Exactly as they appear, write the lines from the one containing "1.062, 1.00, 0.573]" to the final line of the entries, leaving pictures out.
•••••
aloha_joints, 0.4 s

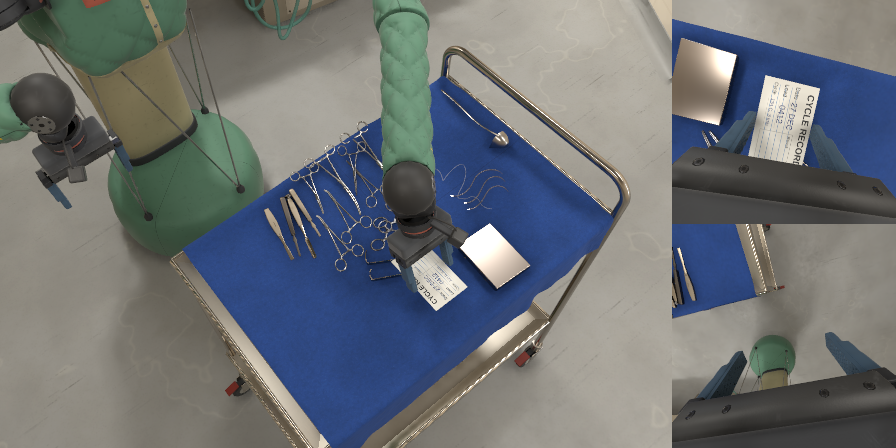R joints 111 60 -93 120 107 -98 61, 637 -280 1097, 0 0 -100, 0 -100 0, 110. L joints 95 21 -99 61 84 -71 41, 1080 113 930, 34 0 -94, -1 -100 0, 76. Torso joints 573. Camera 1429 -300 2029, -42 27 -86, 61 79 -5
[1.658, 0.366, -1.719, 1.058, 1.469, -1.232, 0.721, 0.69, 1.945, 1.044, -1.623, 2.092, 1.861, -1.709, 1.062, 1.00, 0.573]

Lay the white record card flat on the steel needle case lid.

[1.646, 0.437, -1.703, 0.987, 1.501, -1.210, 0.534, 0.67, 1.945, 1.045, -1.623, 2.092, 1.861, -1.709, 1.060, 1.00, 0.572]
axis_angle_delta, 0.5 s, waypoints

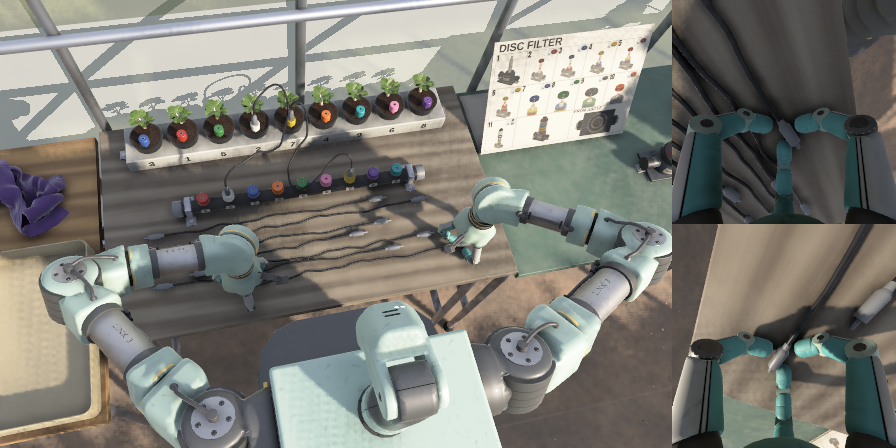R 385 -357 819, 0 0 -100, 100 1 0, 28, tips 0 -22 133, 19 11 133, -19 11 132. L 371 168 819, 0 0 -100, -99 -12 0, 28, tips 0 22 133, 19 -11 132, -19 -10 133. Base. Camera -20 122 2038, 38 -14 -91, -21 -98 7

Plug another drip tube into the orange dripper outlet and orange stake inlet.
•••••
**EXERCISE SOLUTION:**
[1.658, 0.366, -1.719, 1.058, 1.469, -1.232, 0.721, 0.69, 1.945, 1.044, -1.623, 2.092, 1.861, -1.709, 1.062, 1.00, 0.573]

Lay the white record card flat on the steel needle case lid.

[1.646, 0.437, -1.703, 0.987, 1.501, -1.210, 0.534, 0.67, 1.945, 1.045, -1.623, 2.092, 1.861, -1.709, 1.060, 1.00, 0.572]
axis_angle_delta, 0.5 s, waypoints

R 385 -357 819, 0 0 -100, 100 1 0, 28, tips 0 -22 133, 19 11 133, -19 11 132. L 371 168 819, 0 0 -100, -99 -12 0, 28, tips 0 22 133, 19 -11 132, -19 -10 133. Base. Camera -20 122 2038, 38 -14 -91, -21 -98 7

Plug another drip tube into the orange dripper outlet and orange stake inlet.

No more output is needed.